Hello it's a me again @drifter1! Today we continue with my Compiler Series, a series where we implement a complete compiler for a simple C-like language by using the C-tools Flex and Bison. In this article we will talk about a way that let's us check the parameters of function call after the function get's declared.

The topics that we will cover today are:

Revisit Queue Concept
Revisit Queue Core Implementation
Inserting undeclared variables/identifiers in that queue
Run the compiler for the full example and discuss the results

Requirements:

Actually you need to read and understand all the topics that I covered in the series as a whole, as these articles will give you access to knowledge about:

What Compiler Design is (mainly the steps)
For which exact Language the Compiler is build for (Tokens and Grammar)
How to use Flex and Bison
How to implement a lexer and parser for the language using those tools
What the Symbol Table is and how we implement it
How we combine Flex and Bison together
How we can pass information from the Lexer to the Parser
How we define operator priorities, precedencies and associativity
What Semantic Analysis is (Attributes, SDT etc.)
How we do the so called "Scope Resolution"
How we declare types and check the type inter-compatibility for different cases, including function parameters

Difficulty:

Talking about the series in general this series can be rated:

Intermediate to Advanced

Today's topic(s) can be rated:

Medium

So, without further ado, let's now finally start with the actual Tutorial...

Actual Tutorial Content

Revisit Queue Concept

The language for which we are implementing our compiler has one very difficult aspect: "Functions get declared in the end". So, we have a problem when calling functions before they are declared, cause we don't know what the function returns and also don't know if the parameters are actually compatible! The first one is quite difficult, cause we will have to suspend assignment-compatibility checks, as we don't know the type of value that comes from the function call. This is something that we will do later on when we are doing stuff on the "actual" compiler. The second thing is what we will try to prepare today.
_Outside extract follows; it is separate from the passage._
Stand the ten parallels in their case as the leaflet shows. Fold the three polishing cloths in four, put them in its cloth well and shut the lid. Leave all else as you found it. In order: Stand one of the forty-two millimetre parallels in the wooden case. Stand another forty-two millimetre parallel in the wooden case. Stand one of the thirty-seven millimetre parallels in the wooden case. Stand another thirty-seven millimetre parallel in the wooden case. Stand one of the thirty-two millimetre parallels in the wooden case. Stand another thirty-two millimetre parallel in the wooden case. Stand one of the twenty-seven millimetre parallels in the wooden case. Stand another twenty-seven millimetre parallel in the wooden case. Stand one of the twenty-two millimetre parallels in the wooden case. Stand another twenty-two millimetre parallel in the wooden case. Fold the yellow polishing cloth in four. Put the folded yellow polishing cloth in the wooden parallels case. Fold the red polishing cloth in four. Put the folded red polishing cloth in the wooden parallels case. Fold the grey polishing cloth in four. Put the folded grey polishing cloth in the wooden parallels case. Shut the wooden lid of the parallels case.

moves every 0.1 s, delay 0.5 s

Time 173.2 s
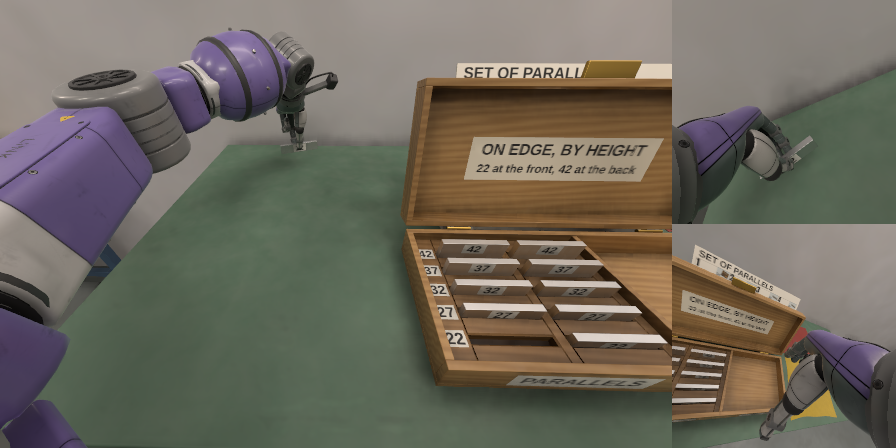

So, what's the concept of all that I'm trying to discuss and implement today? Well, I already explained it sort of. Whenever something is not declared yet we will not throw off an "declaration error" directly, but will insert that identifier in a so called revisit queue. When the identifier that corresponds to that entry in the revisit queue get's declared we will then do some Backtracking actions to set up that entry correctly by also feeding that information to the expressions and assignments where it belongs to. BUT, this will only be allowed and checked for function calls (for now), meaning that anything that's not a function, and so some undeclared variable, will remain in that queue even after the whole parsing procedure is finished. This will show us that some variables are really undeclared, meaning that we now have an "Variable not declared error"!I don't included any revisit action yet and so will just output a warning so that we know that this is working right!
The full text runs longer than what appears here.